Consider the following:

II=  sum_n(A_n*exp(j*2*pi*n*t/T)), n=0,1,2,...   j*j = -1

=A_o+sum_n(A_n*(cos(2*pi*n*t/T)+j*sin(2*pi*n*t/T)), n=1,2,...

Let A_n=(aa_n+j*bb_n)

II= A_o+sum_n((aa_n+j*bb_n)*(cos(2*pi*n*t/T)+j*sin(2*pi*n*t/T))

= A_o + sum_n( aa_n*cos() - bb_n*sin() + j*(bb_n*cos()+aa_n*sin())

Real(II) = Real(A_o) + sum_n( aa_n*cos(2*pi*n*t/T)-bb_n*sin(2*pi*n*t/T))

Comparing to the first expansion we see that

Real(A_o)=a_o,    aa_n=a_n,     -bb_n=b_n

To me, this proves existence of the complex expansion.
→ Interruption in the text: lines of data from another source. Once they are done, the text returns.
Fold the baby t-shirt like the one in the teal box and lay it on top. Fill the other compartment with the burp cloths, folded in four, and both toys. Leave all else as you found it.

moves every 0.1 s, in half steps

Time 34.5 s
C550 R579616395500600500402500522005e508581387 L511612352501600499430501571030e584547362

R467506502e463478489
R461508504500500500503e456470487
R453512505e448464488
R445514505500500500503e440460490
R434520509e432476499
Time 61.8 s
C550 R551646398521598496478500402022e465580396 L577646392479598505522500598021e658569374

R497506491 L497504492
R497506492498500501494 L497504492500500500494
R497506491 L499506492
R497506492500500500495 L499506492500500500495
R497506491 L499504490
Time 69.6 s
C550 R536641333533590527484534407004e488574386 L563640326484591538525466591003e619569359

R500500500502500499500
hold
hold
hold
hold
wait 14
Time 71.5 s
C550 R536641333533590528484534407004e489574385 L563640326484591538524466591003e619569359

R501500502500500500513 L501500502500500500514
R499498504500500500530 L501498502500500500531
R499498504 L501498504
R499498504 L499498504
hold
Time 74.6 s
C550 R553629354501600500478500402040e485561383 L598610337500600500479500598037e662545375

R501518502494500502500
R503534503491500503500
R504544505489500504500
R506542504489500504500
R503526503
Knowing one, you
can figure out the other. Part #1 is complete.

Part #2: IDL form of complex expansion

Let f(t) be a periodic function with period T defined on an interval
[0,T].

Then there exist complex A_n such that

f(t)= sum_n(A_n*exp(j*2*pi*n*t/T)), n=0,1,2,...   j*j = -1

Divide the interval into N sections. t~t_i = i*T/N
Then,
f( t_i ) = sum_n(A_n*exp(j*2*pi*n*t_i/T))
= sum_n(A_n*exp(j*2*pi*n*i*(T/N)/T))
= sum_n( A_n*exp(j*2*pi*n*i/N) ) , n=0,1,...

This is exactly what is found in the IDL manual under the section for
FFT. The only difference is that t has been replaced by u and A_n has
been replaced by F(u). Note that the period T has dropped out. Also note
that  t has been replaced by t_i = i*T/N. In order for this to happen,
the interval over which t is defined must be from [0,T]. This is
different from the definition of t being defined over the interval
[-T/2,T/2]. Perhaps this is why b_n = -bb_n.

********UNFORTUNATELY IT IS WRONG****************

What is wrong is the values of n in the sum. IDL does not use the values
of n=0,1,2,... IDL actually uses n= -N/2+1, -N/2+2, ...-1,0,1,...,N/2
The reason for doing this must have to do with FFT theory. Note also
that the number of values of n is N.

It gets more complicated. From the manual we have

F(u) = 1/N*sum_x(f(x)*exp(-j*2pi*ux/N)) , x=0,1,...N-1

First thing to realize is that F(u) is really F_n. Where n is an
integer. This comes from the fact that f(x) is periodic in x.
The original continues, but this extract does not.